Mechanisms and molecular genetics of insect resistance to insecticidal proteins from Bacillus thuringiensis

Insecticidal proteins from the bacterium Bacillus thuringiensis (Bt) are used globally as bioinsecticides and in genetically engineered Bt crops to manage key insect pests. Transgenic Bt crops have been cumulatively planted on more than 1.5 billion hectares for more than 27 years, providing enhanced pest suppression, improved yields, increased farmer profits, and reduced environmental and health risks associated with the decreased use of conventional chemical insecticides. These benefits are reduced or lost when pests evolve resistance to Bt toxins in the field. Understanding the molecular genetic basis of resistance can be useful for monitoring, managing, and countering pest resistance to Bt crops.

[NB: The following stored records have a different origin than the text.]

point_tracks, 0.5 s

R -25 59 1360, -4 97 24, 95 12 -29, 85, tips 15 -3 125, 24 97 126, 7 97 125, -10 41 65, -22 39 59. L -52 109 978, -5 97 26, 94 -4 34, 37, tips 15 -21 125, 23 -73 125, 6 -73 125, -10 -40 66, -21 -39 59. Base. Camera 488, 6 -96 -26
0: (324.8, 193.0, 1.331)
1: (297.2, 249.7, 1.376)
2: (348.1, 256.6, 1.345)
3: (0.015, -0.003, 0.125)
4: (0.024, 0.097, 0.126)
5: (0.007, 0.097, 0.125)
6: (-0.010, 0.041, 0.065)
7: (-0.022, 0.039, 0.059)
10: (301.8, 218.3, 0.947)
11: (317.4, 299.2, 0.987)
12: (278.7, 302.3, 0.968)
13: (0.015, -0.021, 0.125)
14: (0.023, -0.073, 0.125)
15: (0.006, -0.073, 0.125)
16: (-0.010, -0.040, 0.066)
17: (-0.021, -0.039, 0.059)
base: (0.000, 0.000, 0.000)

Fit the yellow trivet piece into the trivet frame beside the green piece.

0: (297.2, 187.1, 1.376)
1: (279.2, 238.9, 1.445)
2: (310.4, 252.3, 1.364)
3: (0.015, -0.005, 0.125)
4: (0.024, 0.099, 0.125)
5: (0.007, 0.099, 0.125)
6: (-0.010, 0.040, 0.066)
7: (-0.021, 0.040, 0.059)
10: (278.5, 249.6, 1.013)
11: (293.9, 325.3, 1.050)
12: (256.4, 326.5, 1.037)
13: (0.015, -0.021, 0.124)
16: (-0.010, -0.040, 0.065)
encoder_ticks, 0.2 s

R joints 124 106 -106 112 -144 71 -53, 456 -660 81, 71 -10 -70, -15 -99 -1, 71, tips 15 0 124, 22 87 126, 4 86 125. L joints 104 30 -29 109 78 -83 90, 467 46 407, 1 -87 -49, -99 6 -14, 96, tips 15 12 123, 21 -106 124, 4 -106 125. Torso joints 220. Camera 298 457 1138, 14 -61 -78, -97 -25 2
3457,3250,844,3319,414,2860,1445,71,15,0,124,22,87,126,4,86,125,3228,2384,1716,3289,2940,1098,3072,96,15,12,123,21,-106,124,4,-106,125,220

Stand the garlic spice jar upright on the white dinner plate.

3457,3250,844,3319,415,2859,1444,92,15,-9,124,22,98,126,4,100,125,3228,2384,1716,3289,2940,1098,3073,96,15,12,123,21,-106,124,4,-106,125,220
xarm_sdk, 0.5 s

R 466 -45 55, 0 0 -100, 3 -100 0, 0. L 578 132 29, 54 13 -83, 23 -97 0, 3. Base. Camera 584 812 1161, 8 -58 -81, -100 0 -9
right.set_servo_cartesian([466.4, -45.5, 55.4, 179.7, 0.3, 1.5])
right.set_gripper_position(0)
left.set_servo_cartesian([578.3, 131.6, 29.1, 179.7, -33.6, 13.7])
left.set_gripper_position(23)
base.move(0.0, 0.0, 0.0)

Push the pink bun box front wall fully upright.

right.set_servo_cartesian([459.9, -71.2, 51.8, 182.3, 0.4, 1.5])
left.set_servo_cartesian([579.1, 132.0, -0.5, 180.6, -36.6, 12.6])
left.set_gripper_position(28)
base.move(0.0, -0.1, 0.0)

To date, 26 cases of field-evolved practical resistance and 18 cases of early warning of resistance to Bt crops have been reported, but the molecular genetic basis is known for only 9 of the 44 resistance cases to Bt crops. Here, we provide a comprehensive update on the molecular genetic mechanisms for these nine cases of field-evolved resistance to Bt crops and the numerous cases of laboratory-selected resistance to Bt toxins. We highlight lab-selected resistance involving regulation of Bt receptor genes and how recent research shows that regulatory pathways can be coopted to cause resistance. We further review recent technological advances in genomics and reverse genetics that have improved our ability to monitor and understand of the molecular genetic basis of pest resistance. The findings outlined here describe not only the complex genetic nature of Bt resistance, but also highlights new areas of exploration into the fundamental evolutionary basis of resistance mechanisms, which are important for sustaining the efficacy of currently available and future transgenic Bt crops.